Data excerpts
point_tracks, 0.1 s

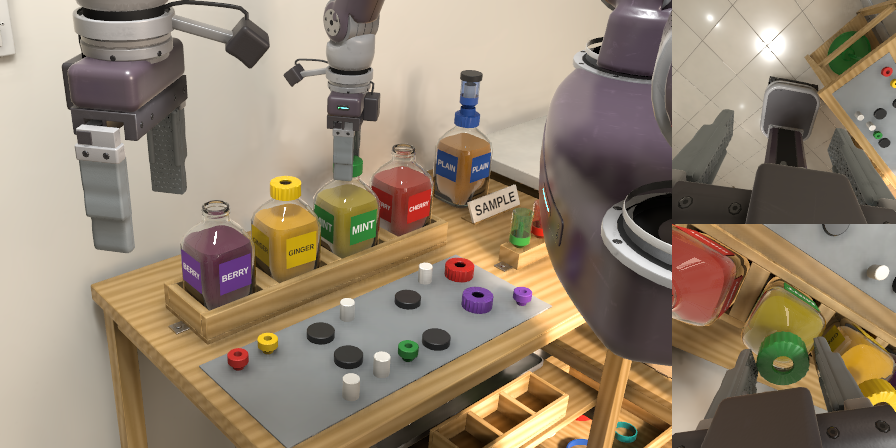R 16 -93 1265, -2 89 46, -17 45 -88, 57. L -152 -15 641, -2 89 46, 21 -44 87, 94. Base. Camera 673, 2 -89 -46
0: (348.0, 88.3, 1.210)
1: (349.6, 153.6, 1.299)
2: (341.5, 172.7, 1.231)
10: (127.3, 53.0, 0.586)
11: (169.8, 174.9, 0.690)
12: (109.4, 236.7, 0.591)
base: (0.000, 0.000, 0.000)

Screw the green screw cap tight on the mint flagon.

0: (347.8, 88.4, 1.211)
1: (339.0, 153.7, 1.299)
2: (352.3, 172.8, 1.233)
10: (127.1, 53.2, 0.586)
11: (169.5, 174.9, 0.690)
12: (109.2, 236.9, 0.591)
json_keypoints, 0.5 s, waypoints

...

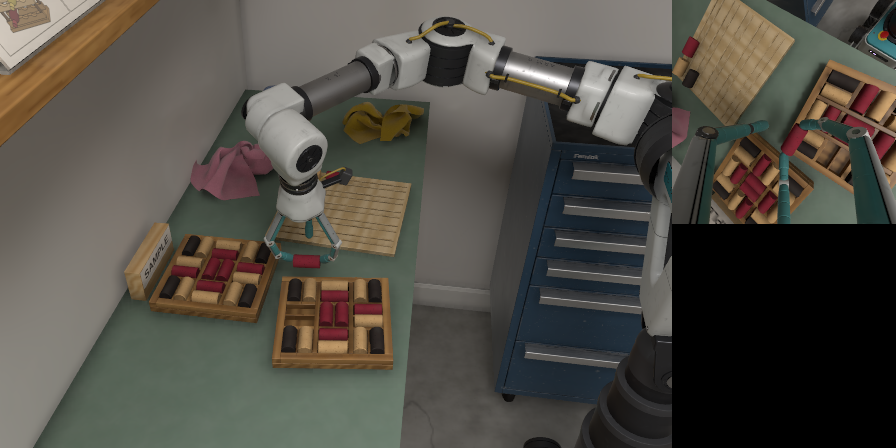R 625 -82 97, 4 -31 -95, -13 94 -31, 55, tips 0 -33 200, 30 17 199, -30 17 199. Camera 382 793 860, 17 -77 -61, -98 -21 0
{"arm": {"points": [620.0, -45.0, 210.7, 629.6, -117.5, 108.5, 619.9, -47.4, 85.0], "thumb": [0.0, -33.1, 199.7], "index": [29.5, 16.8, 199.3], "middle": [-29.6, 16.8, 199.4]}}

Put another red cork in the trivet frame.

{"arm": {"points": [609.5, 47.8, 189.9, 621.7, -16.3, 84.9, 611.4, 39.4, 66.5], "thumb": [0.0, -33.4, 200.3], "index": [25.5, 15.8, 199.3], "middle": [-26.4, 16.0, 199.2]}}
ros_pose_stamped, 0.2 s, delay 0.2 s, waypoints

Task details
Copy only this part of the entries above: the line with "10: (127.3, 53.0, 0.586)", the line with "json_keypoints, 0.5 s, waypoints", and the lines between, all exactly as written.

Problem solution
10: (127.3, 53.0, 0.586)
11: (169.8, 174.9, 0.690)
12: (109.4, 236.7, 0.591)
base: (0.000, 0.000, 0.000)

Screw the green screw cap tight on the mint flagon.

0: (347.8, 88.4, 1.211)
1: (339.0, 153.7, 1.299)
2: (352.3, 172.8, 1.233)
10: (127.1, 53.2, 0.586)
11: (169.5, 174.9, 0.690)
12: (109.2, 236.9, 0.591)
json_keypoints, 0.5 s, waypoints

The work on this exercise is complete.